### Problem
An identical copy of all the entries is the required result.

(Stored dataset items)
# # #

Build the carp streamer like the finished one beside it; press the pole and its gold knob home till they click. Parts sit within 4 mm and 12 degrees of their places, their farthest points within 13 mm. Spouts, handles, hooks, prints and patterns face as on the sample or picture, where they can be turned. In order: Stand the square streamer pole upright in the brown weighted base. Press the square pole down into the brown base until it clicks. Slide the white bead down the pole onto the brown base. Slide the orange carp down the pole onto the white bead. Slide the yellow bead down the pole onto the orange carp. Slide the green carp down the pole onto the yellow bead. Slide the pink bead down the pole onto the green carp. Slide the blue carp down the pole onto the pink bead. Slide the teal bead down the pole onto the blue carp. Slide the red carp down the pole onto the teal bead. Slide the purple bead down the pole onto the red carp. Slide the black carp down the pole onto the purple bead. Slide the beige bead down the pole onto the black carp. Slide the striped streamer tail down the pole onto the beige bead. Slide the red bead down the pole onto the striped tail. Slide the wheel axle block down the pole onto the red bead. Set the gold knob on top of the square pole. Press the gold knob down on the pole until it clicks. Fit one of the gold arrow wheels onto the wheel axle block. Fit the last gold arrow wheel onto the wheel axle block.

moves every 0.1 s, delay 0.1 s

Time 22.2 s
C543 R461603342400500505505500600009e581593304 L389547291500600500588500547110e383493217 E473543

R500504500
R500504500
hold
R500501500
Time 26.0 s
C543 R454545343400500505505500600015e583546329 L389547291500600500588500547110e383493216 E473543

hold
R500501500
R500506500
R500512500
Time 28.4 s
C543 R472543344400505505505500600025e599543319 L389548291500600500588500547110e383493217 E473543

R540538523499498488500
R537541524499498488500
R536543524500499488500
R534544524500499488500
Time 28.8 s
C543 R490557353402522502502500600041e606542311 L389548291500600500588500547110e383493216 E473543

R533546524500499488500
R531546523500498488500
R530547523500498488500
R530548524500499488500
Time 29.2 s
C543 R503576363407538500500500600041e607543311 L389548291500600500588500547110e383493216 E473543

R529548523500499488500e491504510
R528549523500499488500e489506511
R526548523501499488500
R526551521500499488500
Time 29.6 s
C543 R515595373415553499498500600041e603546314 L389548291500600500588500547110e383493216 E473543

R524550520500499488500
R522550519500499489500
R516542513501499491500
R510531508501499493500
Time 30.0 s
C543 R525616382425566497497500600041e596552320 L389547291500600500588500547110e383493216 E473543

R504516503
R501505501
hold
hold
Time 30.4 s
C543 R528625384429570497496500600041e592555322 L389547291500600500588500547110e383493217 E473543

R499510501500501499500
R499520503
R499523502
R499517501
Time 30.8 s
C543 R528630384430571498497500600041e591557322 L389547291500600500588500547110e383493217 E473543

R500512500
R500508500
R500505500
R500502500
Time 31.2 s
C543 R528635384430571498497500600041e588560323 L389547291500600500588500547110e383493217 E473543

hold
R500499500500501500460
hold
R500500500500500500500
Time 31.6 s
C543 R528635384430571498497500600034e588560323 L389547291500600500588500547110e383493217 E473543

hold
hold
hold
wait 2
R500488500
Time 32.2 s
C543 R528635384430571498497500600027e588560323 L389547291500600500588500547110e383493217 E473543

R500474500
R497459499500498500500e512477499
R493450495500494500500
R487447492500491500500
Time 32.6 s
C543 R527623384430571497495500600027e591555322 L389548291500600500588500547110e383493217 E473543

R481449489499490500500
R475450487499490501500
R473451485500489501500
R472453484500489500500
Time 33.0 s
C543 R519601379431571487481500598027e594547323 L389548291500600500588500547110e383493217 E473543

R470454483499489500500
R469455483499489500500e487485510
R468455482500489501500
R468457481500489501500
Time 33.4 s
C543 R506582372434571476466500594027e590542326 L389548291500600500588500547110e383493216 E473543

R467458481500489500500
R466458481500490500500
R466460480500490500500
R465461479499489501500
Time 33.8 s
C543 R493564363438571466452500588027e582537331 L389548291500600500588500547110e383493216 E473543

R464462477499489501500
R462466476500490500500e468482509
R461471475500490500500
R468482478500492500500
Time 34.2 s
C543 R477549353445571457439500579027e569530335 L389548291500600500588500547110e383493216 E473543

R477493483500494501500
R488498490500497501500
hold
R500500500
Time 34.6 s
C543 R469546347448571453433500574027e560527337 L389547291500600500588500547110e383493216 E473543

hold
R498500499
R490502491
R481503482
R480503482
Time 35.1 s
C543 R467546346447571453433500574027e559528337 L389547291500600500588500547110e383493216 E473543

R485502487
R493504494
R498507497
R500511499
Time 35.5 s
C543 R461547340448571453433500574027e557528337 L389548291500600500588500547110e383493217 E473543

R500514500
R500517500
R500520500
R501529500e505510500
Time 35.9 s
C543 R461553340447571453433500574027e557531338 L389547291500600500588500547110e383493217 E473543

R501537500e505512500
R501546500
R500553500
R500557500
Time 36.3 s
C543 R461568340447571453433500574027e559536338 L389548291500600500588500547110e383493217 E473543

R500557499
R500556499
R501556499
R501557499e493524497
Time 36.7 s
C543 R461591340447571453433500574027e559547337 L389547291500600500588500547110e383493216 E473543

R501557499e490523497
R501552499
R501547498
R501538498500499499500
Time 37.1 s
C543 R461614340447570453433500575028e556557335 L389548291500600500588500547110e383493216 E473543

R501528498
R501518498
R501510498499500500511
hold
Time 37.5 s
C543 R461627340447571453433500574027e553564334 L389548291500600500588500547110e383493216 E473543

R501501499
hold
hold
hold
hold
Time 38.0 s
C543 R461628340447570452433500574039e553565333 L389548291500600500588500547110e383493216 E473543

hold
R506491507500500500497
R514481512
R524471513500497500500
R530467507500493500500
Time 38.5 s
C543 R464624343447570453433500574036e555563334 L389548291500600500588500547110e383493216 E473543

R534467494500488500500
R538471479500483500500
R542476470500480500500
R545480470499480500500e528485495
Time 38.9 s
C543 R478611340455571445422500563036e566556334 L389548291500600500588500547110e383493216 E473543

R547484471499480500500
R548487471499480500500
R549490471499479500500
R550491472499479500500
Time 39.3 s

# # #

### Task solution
Build the carp streamer like the finished one beside it; press the pole and its gold knob home till they click. Parts sit within 4 mm and 12 degrees of their places, their farthest points within 13 mm. Spouts, handles, hooks, prints and patterns face as on the sample or picture, where they can be turned. In order: Stand the square streamer pole upright in the brown weighted base. Press the square pole down into the brown base until it clicks. Slide the white bead down the pole onto the brown base. Slide the orange carp down the pole onto the white bead. Slide the yellow bead down the pole onto the orange carp. Slide the green carp down the pole onto the yellow bead. Slide the pink bead down the pole onto the green carp. Slide the blue carp down the pole onto the pink bead. Slide the teal bead down the pole onto the blue carp. Slide the red carp down the pole onto the teal bead. Slide the purple bead down the pole onto the red carp. Slide the black carp down the pole onto the purple bead. Slide the beige bead down the pole onto the black carp. Slide the striped streamer tail down the pole onto the beige bead. Slide the red bead down the pole onto the striped tail. Slide the wheel axle block down the pole onto the red bead. Set the gold knob on top of the square pole. Press the gold knob down on the pole until it clicks. Fit one of the gold arrow wheels onto the wheel axle block. Fit the last gold arrow wheel onto the wheel axle block.

moves every 0.1 s, delay 0.1 s

Time 22.2 s
C543 R461603342400500505505500600009e581593304 L389547291500600500588500547110e383493217 E473543

R500504500
R500504500
hold
R500501500
Time 26.0 s
C543 R454545343400500505505500600015e583546329 L389547291500600500588500547110e383493216 E473543

hold
R500501500
R500506500
R500512500
Time 28.4 s
C543 R472543344400505505505500600025e599543319 L389548291500600500588500547110e383493217 E473543

R540538523499498488500
R537541524499498488500
R536543524500499488500
R534544524500499488500
Time 28.8 s
C543 R490557353402522502502500600041e606542311 L389548291500600500588500547110e383493216 E473543

R533546524500499488500
R531546523500498488500
R530547523500498488500
R530548524500499488500
Time 29.2 s
C543 R503576363407538500500500600041e607543311 L389548291500600500588500547110e383493216 E473543

R529548523500499488500e491504510
R528549523500499488500e489506511
R526548523501499488500
R526551521500499488500
Time 29.6 s
C543 R515595373415553499498500600041e603546314 L389548291500600500588500547110e383493216 E473543

R524550520500499488500
R522550519500499489500
R516542513501499491500
R510531508501499493500
Time 30.0 s
C543 R525616382425566497497500600041e596552320 L389547291500600500588500547110e383493216 E473543

R504516503
R501505501
hold
hold
Time 30.4 s
C543 R528625384429570497496500600041e592555322 L389547291500600500588500547110e383493217 E473543

R499510501500501499500
R499520503
R499523502
R499517501
Time 30.8 s
C543 R528630384430571498497500600041e591557322 L389547291500600500588500547110e383493217 E473543

R500512500
R500508500
R500505500
R500502500
Time 31.2 s
C543 R528635384430571498497500600041e588560323 L389547291500600500588500547110e383493217 E473543

hold
R500499500500501500460
hold
R500500500500500500500
Time 31.6 s
C543 R528635384430571498497500600034e588560323 L389547291500600500588500547110e383493217 E473543

hold
hold
hold
wait 2
R500488500
Time 32.2 s
C543 R528635384430571498497500600027e588560323 L389547291500600500588500547110e383493217 E473543

R500474500
R497459499500498500500e512477499
R493450495500494500500
R487447492500491500500
Time 32.6 s
C543 R527623384430571497495500600027e591555322 L389548291500600500588500547110e383493217 E473543

R481449489499490500500
R475450487499490501500
R473451485500489501500
R472453484500489500500
Time 33.0 s
C543 R519601379431571487481500598027e594547323 L389548291500600500588500547110e383493217 E473543

R470454483499489500500
R469455483499489500500e487485510
R468455482500489501500
R468457481500489501500
Time 33.4 s
C543 R506582372434571476466500594027e590542326 L389548291500600500588500547110e383493216 E473543

R467458481500489500500
R466458481500490500500
R466460480500490500500
R465461479499489501500
Time 33.8 s
C543 R493564363438571466452500588027e582537331 L389548291500600500588500547110e383493216 E473543

R464462477499489501500
R462466476500490500500e468482509
R461471475500490500500
R468482478500492500500
Time 34.2 s
C543 R477549353445571457439500579027e569530335 L389548291500600500588500547110e383493216 E473543

R477493483500494501500
R488498490500497501500
hold
R500500500
Time 34.6 s
C543 R469546347448571453433500574027e560527337 L389547291500600500588500547110e383493216 E473543

hold
R498500499
R490502491
R481503482
R480503482
Time 35.1 s
C543 R467546346447571453433500574027e559528337 L389547291500600500588500547110e383493216 E473543

R485502487
R493504494
R498507497
R500511499
Time 35.5 s
C543 R461547340448571453433500574027e557528337 L389548291500600500588500547110e383493217 E473543

R500514500
R500517500
R500520500
R501529500e505510500
Time 35.9 s
C543 R461553340447571453433500574027e557531338 L389547291500600500588500547110e383493217 E473543

R501537500e505512500
R501546500
R500553500
R500557500
Time 36.3 s
C543 R461568340447571453433500574027e559536338 L389548291500600500588500547110e383493217 E473543

R500557499
R500556499
R501556499
R501557499e493524497
Time 36.7 s
C543 R461591340447571453433500574027e559547337 L389547291500600500588500547110e383493216 E473543

R501557499e490523497
R501552499
R501547498
R501538498500499499500
Time 37.1 s
C543 R461614340447570453433500575028e556557335 L389548291500600500588500547110e383493216 E473543

R501528498
R501518498
R501510498499500500511
hold
Time 37.5 s
C543 R461627340447571453433500574027e553564334 L389548291500600500588500547110e383493216 E473543

R501501499
hold
hold
hold
hold
Time 38.0 s
C543 R461628340447570452433500574039e553565333 L389548291500600500588500547110e383493216 E473543

hold
R506491507500500500497
R514481512
R524471513500497500500
R530467507500493500500
Time 38.5 s
C543 R464624343447570453433500574036e555563334 L389548291500600500588500547110e383493216 E473543

R534467494500488500500
R538471479500483500500
R542476470500480500500
R545480470499480500500e528485495
Time 38.9 s
C543 R478611340455571445422500563036e566556334 L389548291500600500588500547110e383493216 E473543

R547484471499480500500
R548487471499480500500
R549490471499479500500
R550491472499479500500
Time 39.3 s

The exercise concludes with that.